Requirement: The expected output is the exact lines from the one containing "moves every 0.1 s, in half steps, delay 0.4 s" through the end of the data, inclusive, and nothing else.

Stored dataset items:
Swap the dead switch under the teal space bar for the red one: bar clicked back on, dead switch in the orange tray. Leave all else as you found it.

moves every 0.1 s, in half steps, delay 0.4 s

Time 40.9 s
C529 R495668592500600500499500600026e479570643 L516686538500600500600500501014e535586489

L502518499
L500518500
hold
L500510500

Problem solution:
moves every 0.1 s, in half steps, delay 0.4 s

Time 40.9 s
C529 R495668592500600500499500600026e479570643 L516686538500600500600500501014e535586489

L502518499
L500518500
hold
L500510500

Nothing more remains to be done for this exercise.